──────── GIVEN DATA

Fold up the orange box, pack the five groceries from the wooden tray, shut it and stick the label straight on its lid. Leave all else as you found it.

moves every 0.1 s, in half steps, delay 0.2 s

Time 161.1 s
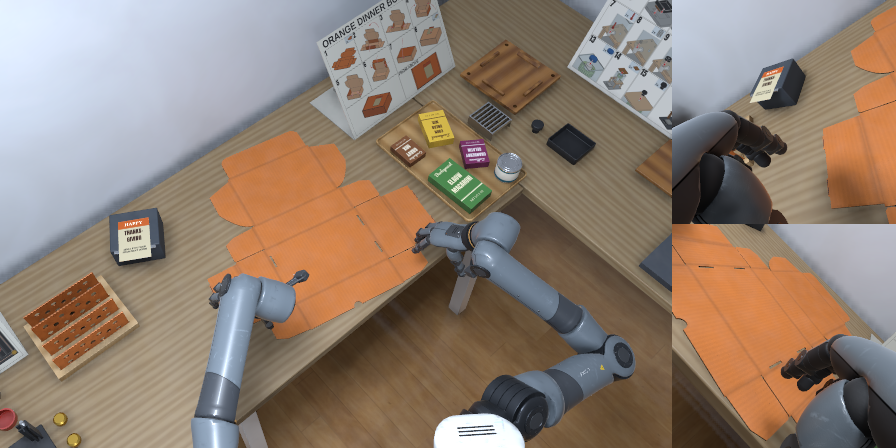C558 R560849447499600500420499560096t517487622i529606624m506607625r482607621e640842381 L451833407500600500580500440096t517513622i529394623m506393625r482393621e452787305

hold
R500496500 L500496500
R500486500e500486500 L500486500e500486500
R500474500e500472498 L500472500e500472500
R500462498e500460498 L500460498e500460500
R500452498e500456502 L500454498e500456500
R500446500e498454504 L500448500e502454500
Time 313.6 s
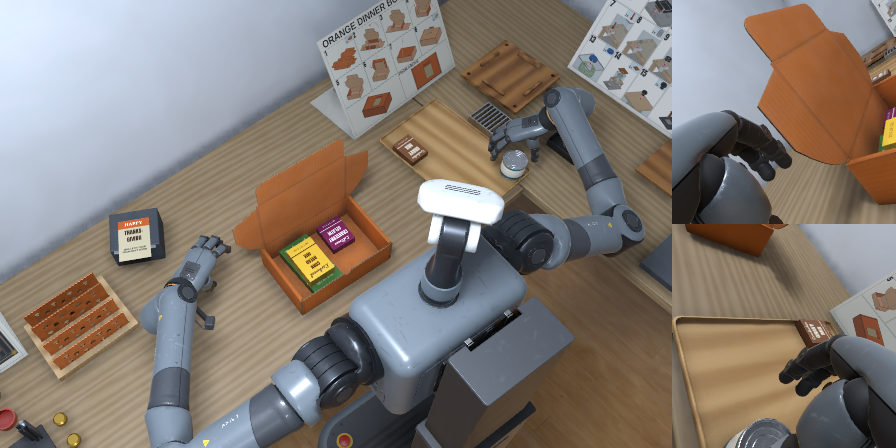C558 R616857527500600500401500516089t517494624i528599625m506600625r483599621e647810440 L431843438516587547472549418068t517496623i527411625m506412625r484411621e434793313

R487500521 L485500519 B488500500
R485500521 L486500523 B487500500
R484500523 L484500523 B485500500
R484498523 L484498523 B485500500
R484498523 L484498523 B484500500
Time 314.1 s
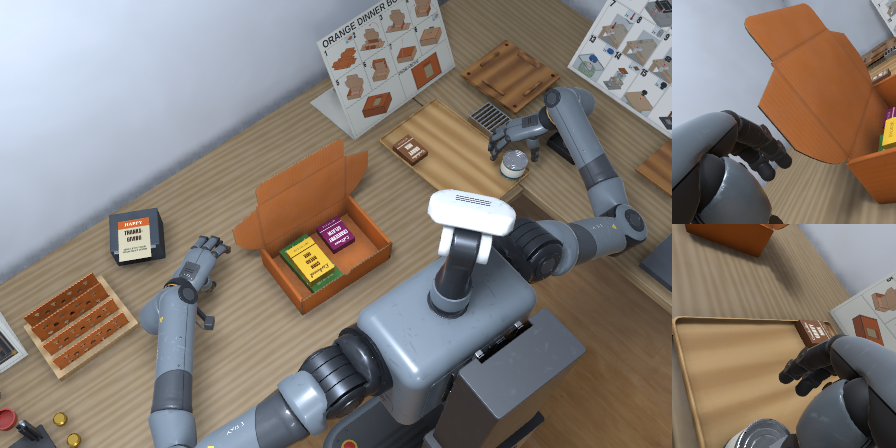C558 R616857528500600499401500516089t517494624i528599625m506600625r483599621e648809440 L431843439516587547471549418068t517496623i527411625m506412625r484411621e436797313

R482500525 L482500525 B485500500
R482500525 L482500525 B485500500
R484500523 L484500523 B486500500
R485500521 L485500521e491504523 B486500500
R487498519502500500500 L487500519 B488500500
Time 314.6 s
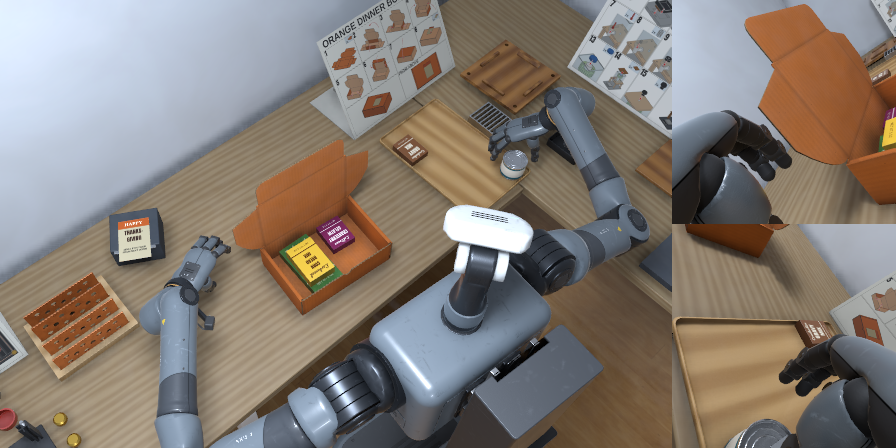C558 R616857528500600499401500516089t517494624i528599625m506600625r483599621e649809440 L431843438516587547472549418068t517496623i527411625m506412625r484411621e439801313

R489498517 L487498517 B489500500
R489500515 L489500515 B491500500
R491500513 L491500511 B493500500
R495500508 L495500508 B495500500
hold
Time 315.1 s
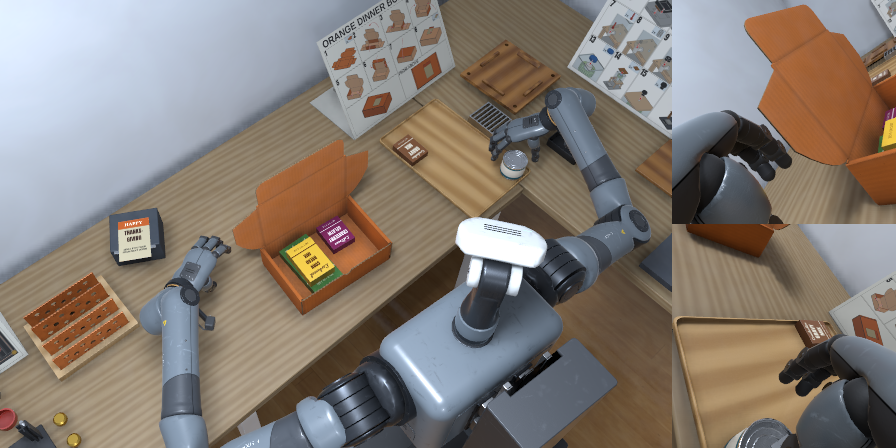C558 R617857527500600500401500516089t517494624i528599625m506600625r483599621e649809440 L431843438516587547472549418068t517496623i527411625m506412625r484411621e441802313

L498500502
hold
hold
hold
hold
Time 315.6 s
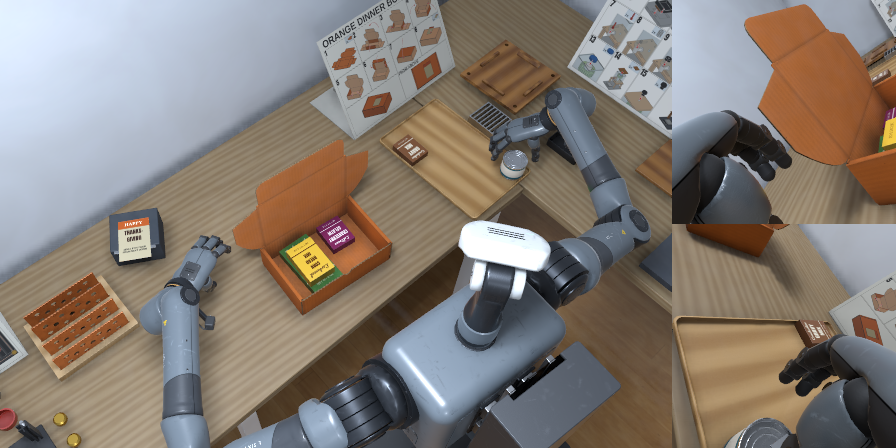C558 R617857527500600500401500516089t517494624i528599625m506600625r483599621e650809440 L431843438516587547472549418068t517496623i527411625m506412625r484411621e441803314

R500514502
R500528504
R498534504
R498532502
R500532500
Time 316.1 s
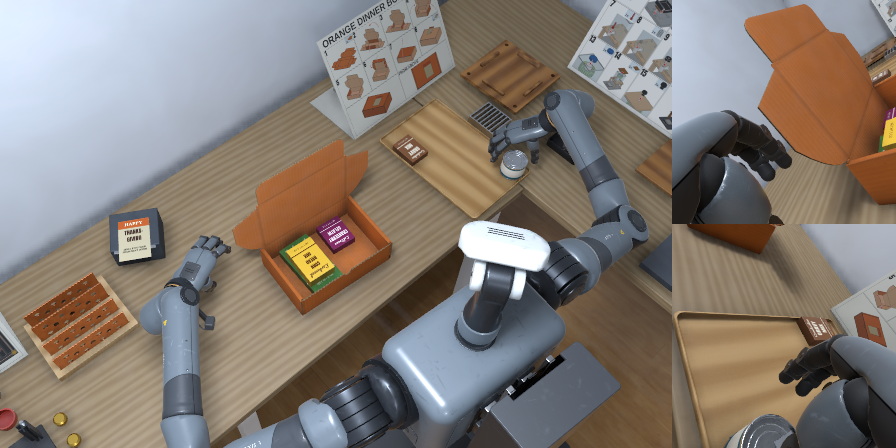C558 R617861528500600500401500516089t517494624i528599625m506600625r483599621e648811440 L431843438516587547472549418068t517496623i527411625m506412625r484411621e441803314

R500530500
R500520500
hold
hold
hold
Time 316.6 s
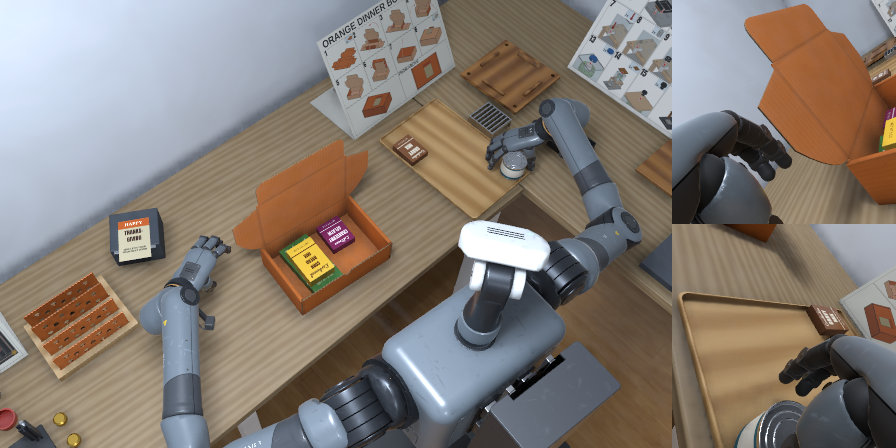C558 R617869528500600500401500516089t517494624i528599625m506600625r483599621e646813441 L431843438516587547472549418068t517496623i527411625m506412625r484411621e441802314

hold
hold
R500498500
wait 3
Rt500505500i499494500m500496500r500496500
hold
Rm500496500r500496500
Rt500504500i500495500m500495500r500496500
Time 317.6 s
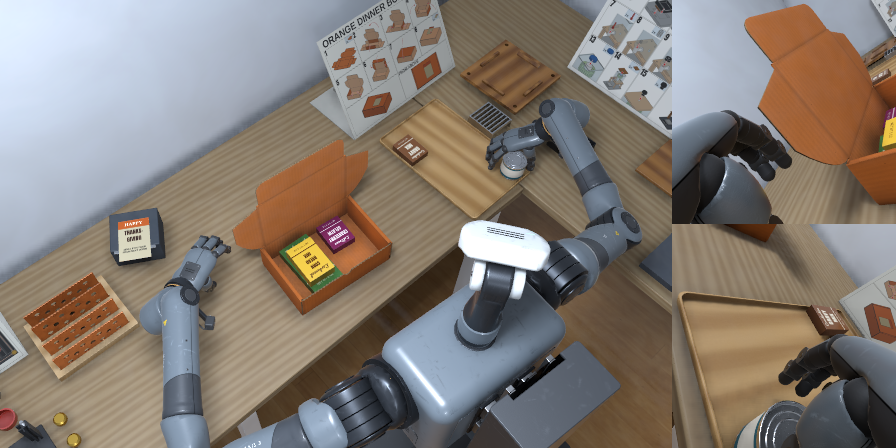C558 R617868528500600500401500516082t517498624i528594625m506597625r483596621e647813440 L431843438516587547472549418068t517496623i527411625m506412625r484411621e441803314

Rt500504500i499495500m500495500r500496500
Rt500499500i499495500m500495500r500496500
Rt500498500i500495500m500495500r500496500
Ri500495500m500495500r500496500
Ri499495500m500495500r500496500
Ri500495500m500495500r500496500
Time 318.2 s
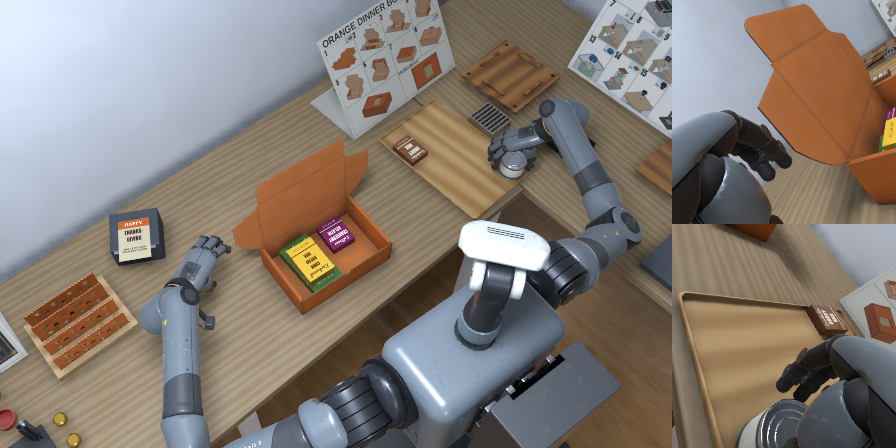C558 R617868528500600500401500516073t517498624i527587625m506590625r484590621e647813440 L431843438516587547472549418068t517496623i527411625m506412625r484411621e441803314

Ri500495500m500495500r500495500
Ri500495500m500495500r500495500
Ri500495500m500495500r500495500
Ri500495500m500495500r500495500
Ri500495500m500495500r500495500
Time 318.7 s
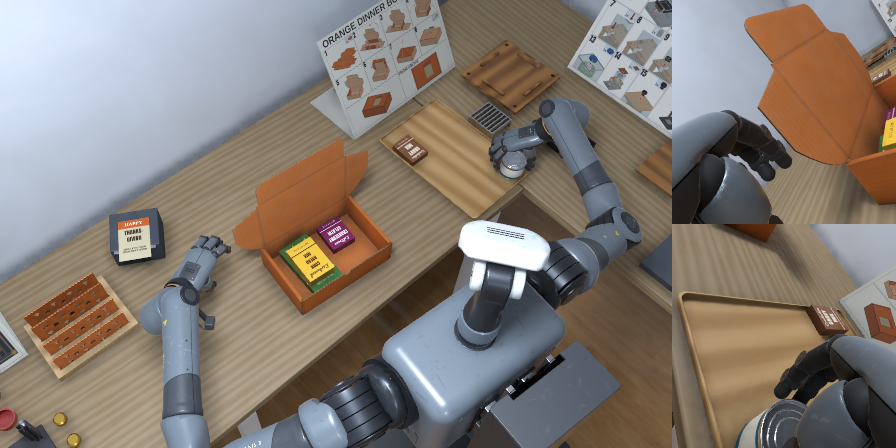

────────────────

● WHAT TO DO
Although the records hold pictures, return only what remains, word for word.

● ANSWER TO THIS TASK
Fold up the orange box, pack the five groceries from the wooden tray, shut it and stick the label straight on its lid. Leave all else as you found it.

moves every 0.1 s, in half steps, delay 0.2 s

Time 161.1 s
C558 R560849447499600500420499560096t517487622i529606624m506607625r482607621e640842381 L451833407500600500580500440096t517513622i529394623m506393625r482393621e452787305

hold
R500496500 L500496500
R500486500e500486500 L500486500e500486500
R500474500e500472498 L500472500e500472500
R500462498e500460498 L500460498e500460500
R500452498e500456502 L500454498e500456500
R500446500e498454504 L500448500e502454500
Time 313.6 s
C558 R616857527500600500401500516089t517494624i528599625m506600625r483599621e647810440 L431843438516587547472549418068t517496623i527411625m506412625r484411621e434793313

R487500521 L485500519 B488500500
R485500521 L486500523 B487500500
R484500523 L484500523 B485500500
R484498523 L484498523 B485500500
R484498523 L484498523 B484500500
Time 314.1 s
C558 R616857528500600499401500516089t517494624i528599625m506600625r483599621e648809440 L431843439516587547471549418068t517496623i527411625m506412625r484411621e436797313

R482500525 L482500525 B485500500
R482500525 L482500525 B485500500
R484500523 L484500523 B486500500
R485500521 L485500521e491504523 B486500500
R487498519502500500500 L487500519 B488500500
Time 314.6 s
C558 R616857528500600499401500516089t517494624i528599625m506600625r483599621e649809440 L431843438516587547472549418068t517496623i527411625m506412625r484411621e439801313

R489498517 L487498517 B489500500
R489500515 L489500515 B491500500
R491500513 L491500511 B493500500
R495500508 L495500508 B495500500
hold
Time 315.1 s
C558 R617857527500600500401500516089t517494624i528599625m506600625r483599621e649809440 L431843438516587547472549418068t517496623i527411625m506412625r484411621e441802313

L498500502
hold
hold
hold
hold
Time 315.6 s
C558 R617857527500600500401500516089t517494624i528599625m506600625r483599621e650809440 L431843438516587547472549418068t517496623i527411625m506412625r484411621e441803314

R500514502
R500528504
R498534504
R498532502
R500532500
Time 316.1 s
C558 R617861528500600500401500516089t517494624i528599625m506600625r483599621e648811440 L431843438516587547472549418068t517496623i527411625m506412625r484411621e441803314

R500530500
R500520500
hold
hold
hold
Time 316.6 s
C558 R617869528500600500401500516089t517494624i528599625m506600625r483599621e646813441 L431843438516587547472549418068t517496623i527411625m506412625r484411621e441802314

hold
hold
R500498500
wait 3
Rt500505500i499494500m500496500r500496500
hold
Rm500496500r500496500
Rt500504500i500495500m500495500r500496500
Time 317.6 s
C558 R617868528500600500401500516082t517498624i528594625m506597625r483596621e647813440 L431843438516587547472549418068t517496623i527411625m506412625r484411621e441803314

Rt500504500i499495500m500495500r500496500
Rt500499500i499495500m500495500r500496500
Rt500498500i500495500m500495500r500496500
Ri500495500m500495500r500496500
Ri499495500m500495500r500496500
Ri500495500m500495500r500496500
Time 318.2 s
C558 R617868528500600500401500516073t517498624i527587625m506590625r484590621e647813440 L431843438516587547472549418068t517496623i527411625m506412625r484411621e441803314

Ri500495500m500495500r500495500
Ri500495500m500495500r500495500
Ri500495500m500495500r500495500
Ri500495500m500495500r500495500
Ri500495500m500495500r500495500
Time 318.7 s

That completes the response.